PTDS is an anxiety disorder that some people get after seeing or living through a dangerous event.
When in danger it is completely normal to feel afraid. This fear triggers many normal split second changes in the body to
prepare against the danger or to avoid it. This "fight-or-flight" response is a healthy reaction meant to protect
a person from any harm. But when someone has PTSD, this reaction is changed or damaged. People who have PTSD may feel stressed
or frightened even when they are no longer in danger.
Who
gets PTSD?
Anyone can get PTSD at any
age. This includes war veterans and survivors of physical and sexual assault, abuse, accidents, disasters, and many other
serious events. Not everyone with PTSD has been through a dangerous event. Some people get it after a friend or family
member experiences danger or is harmed. Some develop PTSD after a sudden, unexpected death of a loved one.
What are the symptoms of PTSD?
PTSD can cause many symptoms. These symptoms can be grouped into
three categories:
1. Re-experiencing symptoms:
- Flashbacks (reliving the trauma over and over, including physical symptoms like a racing
heart or sweating)
- Bad dreams or nightmares
- Frightening thoughts
2. Avoidance Symptoms:
- Staying away from places, events, or objects that are reminders of the experience
- Feeling
emotionally numb
- Feeling strong guilt, depression or worry
- Losing
interest in activities that were enjoyable in the past
- Having trouble remembering the dangerous
event
Things that remind a person of the traumatic event
can trigger avoidance symptoms. These symptoms may cause a person to change his or her personal routine. For example, after
a bad car crash, a person who usually drives may want to avoid driving or even riding in a car.
3.
Hyperarousal symptoms:
- Being easily startled
- Feeling
tense or "on edge"
- Having difficulty sleeping, and/or having angry outbursts
Hyperarousal symptoms are usually constant, instead of being triggered by things that remind one of the
traumatic event. They can make the person feel stressed and angry. These symptoms may make it hard to do daily tasks, such
as sleeping, eating or concentrating.
It is natural to have some of these symptoms after any dangerous event. Sometimes
people have very serious symptoms that go away after a few weeks. This is called acute stress disorder, or ASD. When the symptoms
last for more than a few weeks and become an ongoing problem, they might by PTSD. Some with PTSD don't show any symptoms for
weeks or even months.
Do children react differently than adults?
Children
and teens have extreme reactions to trauma, but their symptoms may not be the same as adults. In very young children, these
symptoms may include:
- Bed-wetting, when they already learned how to use the toilet before
- Forgetting how or being unable to talk
- Acting out the scary event during playtime (many
children who watched the twin towers falling down on television, often repeatedly, had later been seen playing with toy planes
and making them crash into Lego or block towers). A side note: many young children who kept seeing the towers falling down
on television played over and over for days, thought that many towers had come down and felt tremendously scared. It helps
to have children and teens avoid excess media coverage after a disaster or tragic event.
- Being
unusually clingy with a parent or other adult
Older children and teens usually
show signs similar to adults. They may display disruptive, disrespectful, or destructive behaviors. Older children and teens
may feel guilty for not preventing injury or deaths. They may also have thoughts of revenge.

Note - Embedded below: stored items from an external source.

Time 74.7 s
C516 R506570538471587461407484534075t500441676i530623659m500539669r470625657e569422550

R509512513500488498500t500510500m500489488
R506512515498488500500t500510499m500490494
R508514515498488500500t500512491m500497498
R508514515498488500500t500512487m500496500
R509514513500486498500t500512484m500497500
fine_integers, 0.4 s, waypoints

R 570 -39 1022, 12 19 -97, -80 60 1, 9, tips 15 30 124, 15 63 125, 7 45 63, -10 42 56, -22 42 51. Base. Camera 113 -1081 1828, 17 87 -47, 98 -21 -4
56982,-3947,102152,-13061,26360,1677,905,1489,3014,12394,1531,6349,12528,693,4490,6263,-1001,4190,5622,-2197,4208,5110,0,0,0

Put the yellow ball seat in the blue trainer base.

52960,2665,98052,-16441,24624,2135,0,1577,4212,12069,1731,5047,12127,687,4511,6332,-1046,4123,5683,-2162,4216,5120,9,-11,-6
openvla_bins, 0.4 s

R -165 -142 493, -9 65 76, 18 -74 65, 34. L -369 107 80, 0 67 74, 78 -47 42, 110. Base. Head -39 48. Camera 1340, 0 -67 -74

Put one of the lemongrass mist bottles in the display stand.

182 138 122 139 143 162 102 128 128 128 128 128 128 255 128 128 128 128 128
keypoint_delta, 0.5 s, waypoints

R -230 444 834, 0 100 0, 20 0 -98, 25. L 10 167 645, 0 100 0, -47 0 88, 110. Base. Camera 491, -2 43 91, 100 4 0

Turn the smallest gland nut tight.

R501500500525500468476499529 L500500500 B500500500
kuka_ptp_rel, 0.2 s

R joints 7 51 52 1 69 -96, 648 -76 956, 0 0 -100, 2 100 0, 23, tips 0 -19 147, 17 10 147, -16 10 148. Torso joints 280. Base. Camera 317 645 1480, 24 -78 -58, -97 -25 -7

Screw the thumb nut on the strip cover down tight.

Why do some people get PTSD and others don't?
Not everyone who lives
through a dangerous event will get PTSD. In fact, most will not get the disorder.
Many factors
play a part in whether a person will develop PTSD or not. Some of these factors are risk factors that may increase the chances
of a person getting it. Other factors, resilience factors, help a person reduce the risk of getting the disorder. Some of
both factors are present before the trauma and others become important during and after a traumatic event.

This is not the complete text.